3. Увеличение объёма циркулирующей крови (ОЦК). У взрослого человека в покое ОЦК составляет 4 – 6 л, вены содержат от 70 до 80% ОЦК.
Одним из механизмов повышения АД является гиперреактивность симпатической нервной системы (гиперсимпатикотония), при которой повышается преимущественно сАД, увеличиваются сердечный выброс и пульсовое давление, наблюдается тахикардия и лабильность АД. Такой вариант течения АГ называют гиперадренергическим с признаками гиперсимпатикотонии. Он встречается редко (в 15% случаев), и, как правило, из-за значительного колебания АД плохо переносится больными.
Увеличение ОПСС и ОЦК может быть из-за повышения активности ренин - ангиотензин - альдостероновой системы (РААС). Механизм действия РААС заключается в том, что под влиянием симпатической импульсации или при снижении АД, почечного кровотока, ишемии почек, увеличении концентрации натрия в дистальных канальцах почек клетки ЮГА продуцируют в системный кровоток ренин. При участии ренина в печени из ангиотензиногена образуется ангиотензин I. Под воздействием ангиотензинпревращающего (синоним: ангиотензинконвертирующего) фермента (АПФ или АКФ) ангиотензин I превращается в ангиотензин II, который является высокоактивным веществом и реализует своё действие через ангиотензиновые рецепторы (рецепторы ангиотензина II или АТ - II - рецепторы). При этом основные сердечно-сосудистые эффекты ангиотензин II вызываетт через ангиотензиновые рецепторы I типа (Рц I или АТ1).
Спектр биологического действия ангиотензина II:
● Сужает сосуды, вызывая резкое повышение ОПСС;
● Стимулирует работу сердца, вызывая положительное ино-, хронотропное действие;
● Являясь физиологическим фактором роста кардиомиоцитов и ГМК сосудов, способствует развитию гипертрофии миокарда и утолщению гладкомышечного слоя артерий;
● Увеличивает выделение гипофизом вазопрессина (АДГ), АКТГ и лактогенного (стимулирующего функцию молочной железы) гормона – пролактина;
● Увеличивая продукцию надпочечниками адреналина (через АКТГ) и стимулируя выброс из окончаний постганлионарных симпатических нервных волокон катехоламинов, повышает активность симпатоадреналовой системы;
● Увеличивает агрегацию тромбоцитов и тем самым повышает риск тромбообразования.

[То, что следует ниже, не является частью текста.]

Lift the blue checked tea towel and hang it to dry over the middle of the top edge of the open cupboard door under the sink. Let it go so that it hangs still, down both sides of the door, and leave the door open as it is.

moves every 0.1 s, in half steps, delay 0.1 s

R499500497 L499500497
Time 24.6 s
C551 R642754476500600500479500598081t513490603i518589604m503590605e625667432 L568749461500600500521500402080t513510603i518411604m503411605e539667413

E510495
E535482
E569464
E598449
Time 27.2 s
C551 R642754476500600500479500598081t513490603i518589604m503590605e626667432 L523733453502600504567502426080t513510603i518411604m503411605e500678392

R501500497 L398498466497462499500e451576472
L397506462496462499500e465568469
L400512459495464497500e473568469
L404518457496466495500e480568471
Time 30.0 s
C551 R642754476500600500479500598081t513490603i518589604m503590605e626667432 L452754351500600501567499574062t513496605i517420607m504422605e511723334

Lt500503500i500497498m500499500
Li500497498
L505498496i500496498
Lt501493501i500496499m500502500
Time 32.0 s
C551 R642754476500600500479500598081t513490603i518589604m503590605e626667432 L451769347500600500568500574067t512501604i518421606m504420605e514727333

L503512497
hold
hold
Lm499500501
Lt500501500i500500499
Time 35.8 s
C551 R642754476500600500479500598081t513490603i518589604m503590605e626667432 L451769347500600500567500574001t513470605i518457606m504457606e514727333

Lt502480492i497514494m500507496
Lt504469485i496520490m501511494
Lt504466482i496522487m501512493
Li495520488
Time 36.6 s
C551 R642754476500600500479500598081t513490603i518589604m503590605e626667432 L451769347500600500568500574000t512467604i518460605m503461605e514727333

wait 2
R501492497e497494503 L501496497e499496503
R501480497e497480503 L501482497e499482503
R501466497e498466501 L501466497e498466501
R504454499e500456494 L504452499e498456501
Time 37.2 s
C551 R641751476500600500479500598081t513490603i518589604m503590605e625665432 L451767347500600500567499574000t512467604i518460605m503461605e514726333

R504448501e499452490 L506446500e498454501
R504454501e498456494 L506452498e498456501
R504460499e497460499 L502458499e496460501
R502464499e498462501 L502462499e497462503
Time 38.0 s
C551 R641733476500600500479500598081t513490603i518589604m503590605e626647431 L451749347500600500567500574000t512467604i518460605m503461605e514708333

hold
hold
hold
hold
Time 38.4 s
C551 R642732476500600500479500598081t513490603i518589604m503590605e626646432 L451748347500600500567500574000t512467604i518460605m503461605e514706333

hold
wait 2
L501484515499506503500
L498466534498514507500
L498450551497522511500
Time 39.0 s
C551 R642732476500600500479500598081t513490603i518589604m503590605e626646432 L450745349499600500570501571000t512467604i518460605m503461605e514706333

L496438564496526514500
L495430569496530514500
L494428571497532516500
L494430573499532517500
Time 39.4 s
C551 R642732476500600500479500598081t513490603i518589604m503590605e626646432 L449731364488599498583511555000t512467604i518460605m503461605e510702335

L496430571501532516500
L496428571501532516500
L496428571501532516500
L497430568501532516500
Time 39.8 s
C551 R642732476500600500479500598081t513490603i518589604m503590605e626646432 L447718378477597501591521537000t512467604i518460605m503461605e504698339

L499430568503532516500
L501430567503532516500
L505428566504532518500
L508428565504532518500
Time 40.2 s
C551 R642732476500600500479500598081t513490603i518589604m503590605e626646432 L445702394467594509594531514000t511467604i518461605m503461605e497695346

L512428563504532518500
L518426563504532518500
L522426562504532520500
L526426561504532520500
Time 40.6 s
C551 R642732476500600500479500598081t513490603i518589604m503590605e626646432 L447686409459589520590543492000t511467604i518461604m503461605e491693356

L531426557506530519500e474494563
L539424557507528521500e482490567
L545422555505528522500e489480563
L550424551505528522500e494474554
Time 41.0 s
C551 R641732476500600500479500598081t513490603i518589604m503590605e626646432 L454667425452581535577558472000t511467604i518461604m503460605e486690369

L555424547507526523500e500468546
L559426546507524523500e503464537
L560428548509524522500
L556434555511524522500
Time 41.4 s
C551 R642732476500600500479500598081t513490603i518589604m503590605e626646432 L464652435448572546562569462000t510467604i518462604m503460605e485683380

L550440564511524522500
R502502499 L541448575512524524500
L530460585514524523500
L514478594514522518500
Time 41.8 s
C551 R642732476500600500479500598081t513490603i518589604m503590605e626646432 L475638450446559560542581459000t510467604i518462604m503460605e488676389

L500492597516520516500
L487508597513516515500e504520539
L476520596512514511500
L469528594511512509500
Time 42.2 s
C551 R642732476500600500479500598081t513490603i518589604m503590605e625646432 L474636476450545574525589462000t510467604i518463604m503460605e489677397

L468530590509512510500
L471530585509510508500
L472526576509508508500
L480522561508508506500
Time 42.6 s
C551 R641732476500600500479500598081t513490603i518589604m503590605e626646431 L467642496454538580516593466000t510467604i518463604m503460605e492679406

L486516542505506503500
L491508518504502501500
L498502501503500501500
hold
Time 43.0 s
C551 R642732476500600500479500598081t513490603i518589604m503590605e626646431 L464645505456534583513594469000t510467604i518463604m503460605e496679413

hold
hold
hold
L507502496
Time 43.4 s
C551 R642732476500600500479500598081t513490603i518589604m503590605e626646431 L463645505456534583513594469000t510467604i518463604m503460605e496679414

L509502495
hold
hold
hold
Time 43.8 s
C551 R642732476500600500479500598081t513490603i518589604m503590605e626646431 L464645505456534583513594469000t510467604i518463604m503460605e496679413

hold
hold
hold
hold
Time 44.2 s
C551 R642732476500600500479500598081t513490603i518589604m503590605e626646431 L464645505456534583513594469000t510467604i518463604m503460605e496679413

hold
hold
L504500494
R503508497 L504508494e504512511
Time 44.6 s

Из ангиотензина II в надпочечниках образуется ангиотензин III. Ангиотензины II и III стимулируют секрецию гормона коры надпочечников - альдостерона, который:
● задерживает ионы натрия в организме и в обмен на ионы натрия увеличивает выведение калия;
● задерживает выведение воды из организма и повышает ОЦК;
● стимулирует синтез коллагена (основного белка соединительной ткани), чем способствует развитию фиброза (разрастанию соединительной ткани) в миокарде и развитию сосудистой «жёсткости».
Повышению ОЦК способствует АДГ. Кроме того АДГ повышает чувство жажды и «солевой» аппетит. Значение же в возрастании ОПСС имеет также увеличенное содержание ионов натрия в стенках артерий, которое сопровождается отёком стенок и повышением чувствительности адренорецепторов ГМК сосудов к катехоламинам.
АПФ, имеющийся во многих органах и тканях, кроме перевода ангиотензина I в ангиотензин II, вызывает инактивацию и распад сосудорасширяющих БАВ, участвующих в ауторегуляции местного сосудистого тонуса (брадикинина, простагландинов PGE2 и PGI2), а также препятствует образованию в стенках сосудов EDRF.
При преобладании в механизме повышения АД активности РААС, а не симпатической нервной системы, развивается наиболее частый вазоконстрикторный (гиперренинный, ангиотензинзависимый, злокачественный) вариант АГ, при котором существенно и стойко повышается АД (больше дАД, чем дАД), пульсовое давление при этом уменьшается. Для данного варианта АГ характерна брадикардия и относительно неплохая переносимость заболевания.
При наклонности к задержке жидкости (чаще в период климакса) в 25% случаев всех АГ развивается натрийзависимый (объёмзависимый или гипоренинный) вариант АГ, проявляющийся отёчностью век и лица (обычно после ночи), парестезиями в конечностях из-за электролитных сдвигов и слабостью.
Целью терапии АГ является снижение АД у всех больных моложе 65 лет до нормы, т. е. ниже 140/90 мм рт. ст., или у лиц старше 65 лет - до возможно близкого к этому показателю уровня, хорошо переносимого больным.